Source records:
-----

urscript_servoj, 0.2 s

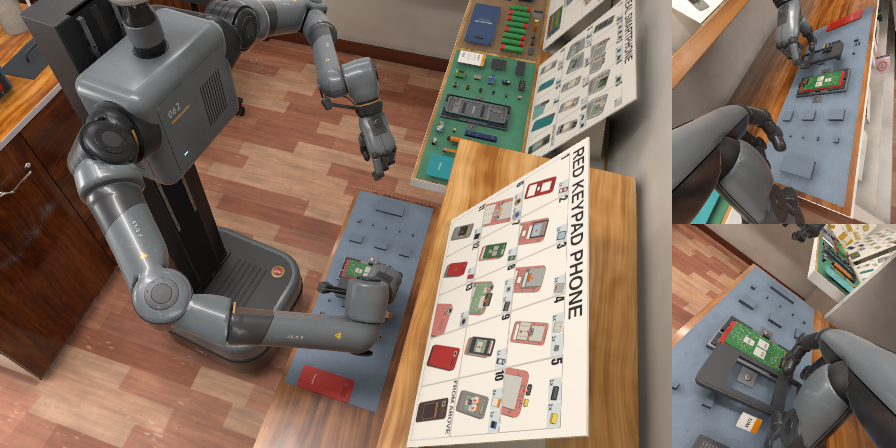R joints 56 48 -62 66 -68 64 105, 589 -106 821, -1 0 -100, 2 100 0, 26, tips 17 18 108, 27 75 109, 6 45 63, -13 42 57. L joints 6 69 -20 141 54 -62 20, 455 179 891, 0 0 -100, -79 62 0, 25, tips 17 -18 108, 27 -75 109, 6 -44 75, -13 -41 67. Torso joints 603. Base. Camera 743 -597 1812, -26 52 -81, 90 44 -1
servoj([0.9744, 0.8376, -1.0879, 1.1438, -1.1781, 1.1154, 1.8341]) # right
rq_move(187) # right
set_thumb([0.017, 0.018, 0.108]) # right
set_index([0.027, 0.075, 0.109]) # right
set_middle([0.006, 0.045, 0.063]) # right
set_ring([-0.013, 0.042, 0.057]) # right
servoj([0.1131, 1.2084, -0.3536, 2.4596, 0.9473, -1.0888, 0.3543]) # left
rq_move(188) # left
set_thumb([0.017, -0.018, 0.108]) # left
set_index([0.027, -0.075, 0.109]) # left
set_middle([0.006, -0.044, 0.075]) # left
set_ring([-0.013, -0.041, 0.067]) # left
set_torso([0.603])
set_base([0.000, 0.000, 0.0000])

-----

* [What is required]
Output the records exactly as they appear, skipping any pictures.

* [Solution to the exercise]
urscript_servoj, 0.2 s

R joints 56 48 -62 66 -68 64 105, 589 -106 821, -1 0 -100, 2 100 0, 26, tips 17 18 108, 27 75 109, 6 45 63, -13 42 57. L joints 6 69 -20 141 54 -62 20, 455 179 891, 0 0 -100, -79 62 0, 25, tips 17 -18 108, 27 -75 109, 6 -44 75, -13 -41 67. Torso joints 603. Base. Camera 743 -597 1812, -26 52 -81, 90 44 -1
servoj([0.9744, 0.8376, -1.0879, 1.1438, -1.1781, 1.1154, 1.8341]) # right
rq_move(187) # right
set_thumb([0.017, 0.018, 0.108]) # right
set_index([0.027, 0.075, 0.109]) # right
set_middle([0.006, 0.045, 0.063]) # right
set_ring([-0.013, 0.042, 0.057]) # right
servoj([0.1131, 1.2084, -0.3536, 2.4596, 0.9473, -1.0888, 0.3543]) # left
rq_move(188) # left
set_thumb([0.017, -0.018, 0.108]) # left
set_index([0.027, -0.075, 0.109]) # left
set_middle([0.006, -0.044, 0.075]) # left
set_ring([-0.013, -0.041, 0.067]) # left
set_torso([0.603])
set_base([0.000, 0.000, 0.0000])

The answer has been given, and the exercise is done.